Bicho raro la política. Como que tiene la capacidad de despertar de su letargo a aquél que suele participar poco de los debates, pero que de repente salta para defender a capa y espada su posición. También, tiene la extraña virtud de sacar lo peor de la gente, ese lado más oscuro y perverso.
En cierto momento, se empezó a hablar de los candidatos intendentables -tema obligatorio-, y se objetó la falta de contenido del discurso oficialista. Pocos proyectos, poca o ninguna autocrítica a lo que se viene haciendo y la forma en que se hace y, por añadidura, muy poca claridad en cuanto a si existe la intención de cambiar algo.
Alguien señaló, con muy buen criterio, que estos discursos “enlatados” se parecen demasiado entre sí: muchas consignas, muchas frases hechas y desde luego la lista interminable de promesas. Cómo llevarlas a cabo usando la misma fórmula ya sería otro problema. Recordando a los geniales Les Luthiers, “el que piensa, pierde”.

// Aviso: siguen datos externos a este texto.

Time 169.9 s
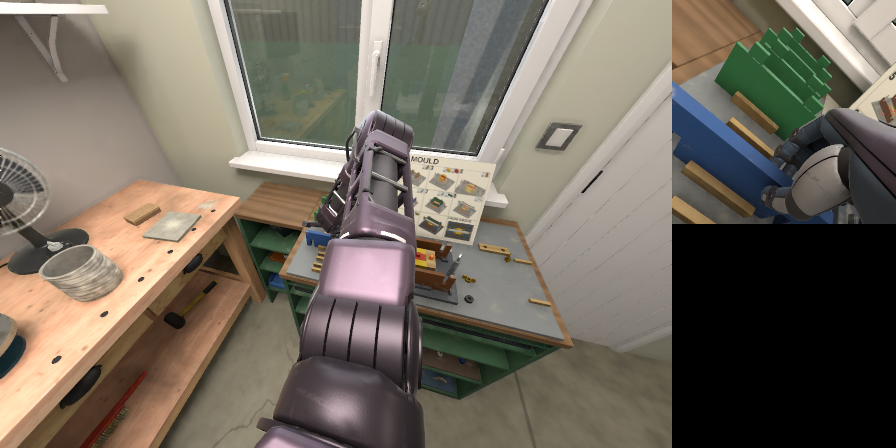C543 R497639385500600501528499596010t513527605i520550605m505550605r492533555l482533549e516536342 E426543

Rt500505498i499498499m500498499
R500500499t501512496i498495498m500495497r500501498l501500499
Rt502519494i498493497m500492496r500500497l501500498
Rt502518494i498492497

Fue en ese momento en que uno de los presentes, callado hasta entonces, lanzó una frase que por su ironía provocó un silencio incómodo que se prolongó por un largo rato. “El discurso en sí no importa. Lo único realmente importante es dejar en claro una y otra vez que lo pronuncia el candidato oficialista”.
Solamente eso, nada más.
Según esta persona, con eso alcanza. La gente tiene que escuchar el color, reconocer el número en la boleta y así tener las instrucciones para actuar como lo viene haciendo. El contenido pasa a un segundo plano, es realidad mejor luego que no sea complejo. Así nomás.
La reflexión, más dura aún por la ironía con que se dijo, tenía mucho de verdad incómoda. Sabemos que no es inusual que ocurra así. La teoría patodonaldesca sigue vigente. Las ideas, acompañadas de propuestas y planes concretos suelen recibir más silbatinas que aplausos.
Así, el heraldo de instrucciones partidarias puede atravesar la tormenta sin sobresaltos. Está protegido por un escudo a prueba del pensamiento crítico.
Es más fácil así. Continuar igual y no esperar nada.
Sin embargo, muchos creemos todavía en el contenido de los discursos. Que las palabras, las hermosas palabras, expresan más que una lealtad basada en el prebendarismo. Y elegimos a los candidatos de acuerdo a esos criterios. Porque el discurso sí importa. Y si es bueno, mejor aún.